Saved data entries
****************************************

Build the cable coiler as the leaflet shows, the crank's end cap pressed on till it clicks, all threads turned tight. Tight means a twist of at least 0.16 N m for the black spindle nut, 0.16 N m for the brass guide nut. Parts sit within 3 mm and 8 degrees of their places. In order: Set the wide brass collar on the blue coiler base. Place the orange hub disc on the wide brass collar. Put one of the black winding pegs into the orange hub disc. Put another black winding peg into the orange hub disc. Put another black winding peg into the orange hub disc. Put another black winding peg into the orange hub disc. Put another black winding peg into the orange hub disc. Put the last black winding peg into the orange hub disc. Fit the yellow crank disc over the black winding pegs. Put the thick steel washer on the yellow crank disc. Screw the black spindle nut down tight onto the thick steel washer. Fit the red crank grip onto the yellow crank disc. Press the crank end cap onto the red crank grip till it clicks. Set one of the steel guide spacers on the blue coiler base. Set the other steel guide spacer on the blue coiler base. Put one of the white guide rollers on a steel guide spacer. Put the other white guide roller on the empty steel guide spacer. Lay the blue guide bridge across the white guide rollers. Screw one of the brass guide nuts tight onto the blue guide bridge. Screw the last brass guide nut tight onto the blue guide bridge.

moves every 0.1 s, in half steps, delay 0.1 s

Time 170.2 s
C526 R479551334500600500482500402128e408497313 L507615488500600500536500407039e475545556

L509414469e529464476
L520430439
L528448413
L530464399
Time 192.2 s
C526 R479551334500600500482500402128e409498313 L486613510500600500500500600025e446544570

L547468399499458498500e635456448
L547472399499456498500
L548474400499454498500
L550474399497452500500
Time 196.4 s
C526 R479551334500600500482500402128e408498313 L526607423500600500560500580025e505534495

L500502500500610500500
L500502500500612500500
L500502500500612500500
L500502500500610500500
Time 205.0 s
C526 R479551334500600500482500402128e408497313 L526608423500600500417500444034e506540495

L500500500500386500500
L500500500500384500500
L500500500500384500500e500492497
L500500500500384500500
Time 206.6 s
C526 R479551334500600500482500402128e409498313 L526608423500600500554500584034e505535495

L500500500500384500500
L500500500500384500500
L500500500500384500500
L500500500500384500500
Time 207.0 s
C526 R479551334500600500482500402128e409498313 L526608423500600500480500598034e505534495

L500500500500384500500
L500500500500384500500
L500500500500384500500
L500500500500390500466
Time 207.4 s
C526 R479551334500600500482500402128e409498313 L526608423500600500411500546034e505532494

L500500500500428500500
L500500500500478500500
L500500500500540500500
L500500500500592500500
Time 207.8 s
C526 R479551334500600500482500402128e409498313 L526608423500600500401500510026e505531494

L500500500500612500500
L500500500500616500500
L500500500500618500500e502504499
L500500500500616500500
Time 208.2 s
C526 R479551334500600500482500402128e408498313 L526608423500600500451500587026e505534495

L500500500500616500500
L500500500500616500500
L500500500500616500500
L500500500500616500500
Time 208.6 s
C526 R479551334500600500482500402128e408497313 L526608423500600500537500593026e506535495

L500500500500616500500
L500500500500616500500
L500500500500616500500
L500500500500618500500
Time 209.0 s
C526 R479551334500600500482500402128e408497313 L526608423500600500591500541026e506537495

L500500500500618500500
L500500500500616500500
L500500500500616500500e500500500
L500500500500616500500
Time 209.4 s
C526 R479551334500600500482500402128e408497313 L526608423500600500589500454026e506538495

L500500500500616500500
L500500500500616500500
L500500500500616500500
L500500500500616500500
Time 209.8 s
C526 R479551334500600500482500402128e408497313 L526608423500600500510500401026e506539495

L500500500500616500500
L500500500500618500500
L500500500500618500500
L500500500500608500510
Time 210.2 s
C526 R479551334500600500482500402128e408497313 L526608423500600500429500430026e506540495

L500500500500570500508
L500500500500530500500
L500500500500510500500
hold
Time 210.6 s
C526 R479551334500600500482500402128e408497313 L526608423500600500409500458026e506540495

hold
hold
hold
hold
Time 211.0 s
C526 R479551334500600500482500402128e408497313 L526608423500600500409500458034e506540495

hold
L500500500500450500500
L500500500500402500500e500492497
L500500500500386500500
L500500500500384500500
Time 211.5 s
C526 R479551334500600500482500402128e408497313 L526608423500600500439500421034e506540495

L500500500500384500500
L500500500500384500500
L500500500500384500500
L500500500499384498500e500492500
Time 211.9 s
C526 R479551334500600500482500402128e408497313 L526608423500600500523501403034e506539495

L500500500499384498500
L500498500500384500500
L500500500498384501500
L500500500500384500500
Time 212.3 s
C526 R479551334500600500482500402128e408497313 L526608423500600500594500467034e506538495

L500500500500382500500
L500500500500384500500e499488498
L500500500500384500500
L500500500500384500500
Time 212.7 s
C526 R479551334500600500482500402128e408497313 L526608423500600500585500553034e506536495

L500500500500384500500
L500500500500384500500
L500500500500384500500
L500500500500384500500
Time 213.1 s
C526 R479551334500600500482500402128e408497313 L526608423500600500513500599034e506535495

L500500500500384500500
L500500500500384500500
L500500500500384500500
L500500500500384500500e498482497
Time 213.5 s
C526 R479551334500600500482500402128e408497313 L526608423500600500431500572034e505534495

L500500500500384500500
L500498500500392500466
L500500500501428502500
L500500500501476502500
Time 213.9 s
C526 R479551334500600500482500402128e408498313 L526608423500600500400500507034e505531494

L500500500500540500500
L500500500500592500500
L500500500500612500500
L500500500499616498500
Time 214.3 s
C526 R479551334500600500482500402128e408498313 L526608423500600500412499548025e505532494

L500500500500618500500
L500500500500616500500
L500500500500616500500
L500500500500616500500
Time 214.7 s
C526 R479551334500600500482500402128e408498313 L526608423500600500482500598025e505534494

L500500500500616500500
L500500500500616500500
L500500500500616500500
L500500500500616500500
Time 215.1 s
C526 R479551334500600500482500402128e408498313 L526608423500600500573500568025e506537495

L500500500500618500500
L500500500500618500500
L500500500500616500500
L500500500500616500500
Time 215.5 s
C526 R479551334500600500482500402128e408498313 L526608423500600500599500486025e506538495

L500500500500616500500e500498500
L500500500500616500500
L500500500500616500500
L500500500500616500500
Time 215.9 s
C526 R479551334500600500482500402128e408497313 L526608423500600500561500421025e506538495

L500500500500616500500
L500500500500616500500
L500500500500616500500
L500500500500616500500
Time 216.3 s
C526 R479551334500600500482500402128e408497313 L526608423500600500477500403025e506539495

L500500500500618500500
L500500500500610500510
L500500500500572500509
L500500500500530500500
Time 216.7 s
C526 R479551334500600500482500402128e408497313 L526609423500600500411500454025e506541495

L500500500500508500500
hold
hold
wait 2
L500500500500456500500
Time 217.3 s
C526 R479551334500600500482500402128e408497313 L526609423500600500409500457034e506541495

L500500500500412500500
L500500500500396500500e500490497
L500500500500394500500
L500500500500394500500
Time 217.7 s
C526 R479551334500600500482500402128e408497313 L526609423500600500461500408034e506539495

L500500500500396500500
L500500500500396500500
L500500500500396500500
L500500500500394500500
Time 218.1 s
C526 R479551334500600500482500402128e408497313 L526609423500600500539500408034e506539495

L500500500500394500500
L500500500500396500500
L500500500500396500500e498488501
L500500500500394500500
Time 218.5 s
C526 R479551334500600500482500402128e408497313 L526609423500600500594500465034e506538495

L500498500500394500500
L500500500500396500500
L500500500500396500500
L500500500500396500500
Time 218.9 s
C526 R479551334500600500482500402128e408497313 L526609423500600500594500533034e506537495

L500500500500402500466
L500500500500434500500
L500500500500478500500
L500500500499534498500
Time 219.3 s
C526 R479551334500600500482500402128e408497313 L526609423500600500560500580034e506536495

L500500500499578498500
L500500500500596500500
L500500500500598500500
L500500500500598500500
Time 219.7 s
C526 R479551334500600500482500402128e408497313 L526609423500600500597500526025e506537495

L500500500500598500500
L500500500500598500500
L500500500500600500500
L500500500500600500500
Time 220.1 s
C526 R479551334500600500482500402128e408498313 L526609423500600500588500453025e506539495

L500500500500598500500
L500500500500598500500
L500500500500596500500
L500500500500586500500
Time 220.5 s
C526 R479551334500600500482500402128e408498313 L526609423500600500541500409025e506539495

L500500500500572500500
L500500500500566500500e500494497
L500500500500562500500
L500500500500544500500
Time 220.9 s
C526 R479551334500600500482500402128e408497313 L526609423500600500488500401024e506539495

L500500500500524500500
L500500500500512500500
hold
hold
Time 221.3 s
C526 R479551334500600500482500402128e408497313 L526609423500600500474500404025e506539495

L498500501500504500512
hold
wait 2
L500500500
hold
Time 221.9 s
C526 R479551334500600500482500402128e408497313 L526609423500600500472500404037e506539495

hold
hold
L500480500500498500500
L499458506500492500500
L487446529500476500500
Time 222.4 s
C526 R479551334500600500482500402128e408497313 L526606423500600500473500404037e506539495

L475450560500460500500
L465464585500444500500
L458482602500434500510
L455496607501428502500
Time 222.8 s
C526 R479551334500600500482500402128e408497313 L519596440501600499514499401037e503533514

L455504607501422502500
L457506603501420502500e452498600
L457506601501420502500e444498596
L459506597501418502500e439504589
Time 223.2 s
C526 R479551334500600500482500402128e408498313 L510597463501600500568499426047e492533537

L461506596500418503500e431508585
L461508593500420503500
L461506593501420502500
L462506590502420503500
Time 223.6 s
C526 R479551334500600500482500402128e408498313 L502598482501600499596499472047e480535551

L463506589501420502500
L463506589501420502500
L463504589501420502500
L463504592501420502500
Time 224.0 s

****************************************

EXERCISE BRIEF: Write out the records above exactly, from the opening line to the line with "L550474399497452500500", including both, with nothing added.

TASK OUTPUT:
Build the cable coiler as the leaflet shows, the crank's end cap pressed on till it clicks, all threads turned tight. Tight means a twist of at least 0.16 N m for the black spindle nut, 0.16 N m for the brass guide nut. Parts sit within 3 mm and 8 degrees of their places. In order: Set the wide brass collar on the blue coiler base. Place the orange hub disc on the wide brass collar. Put one of the black winding pegs into the orange hub disc. Put another black winding peg into the orange hub disc. Put another black winding peg into the orange hub disc. Put another black winding peg into the orange hub disc. Put another black winding peg into the orange hub disc. Put the last black winding peg into the orange hub disc. Fit the yellow crank disc over the black winding pegs. Put the thick steel washer on the yellow crank disc. Screw the black spindle nut down tight onto the thick steel washer. Fit the red crank grip onto the yellow crank disc. Press the crank end cap onto the red crank grip till it clicks. Set one of the steel guide spacers on the blue coiler base. Set the other steel guide spacer on the blue coiler base. Put one of the white guide rollers on a steel guide spacer. Put the other white guide roller on the empty steel guide spacer. Lay the blue guide bridge across the white guide rollers. Screw one of the brass guide nuts tight onto the blue guide bridge. Screw the last brass guide nut tight onto the blue guide bridge.

moves every 0.1 s, in half steps, delay 0.1 s

Time 170.2 s
C526 R479551334500600500482500402128e408497313 L507615488500600500536500407039e475545556

L509414469e529464476
L520430439
L528448413
L530464399
Time 192.2 s
C526 R479551334500600500482500402128e409498313 L486613510500600500500500600025e446544570

L547468399499458498500e635456448
L547472399499456498500
L548474400499454498500
L550474399497452500500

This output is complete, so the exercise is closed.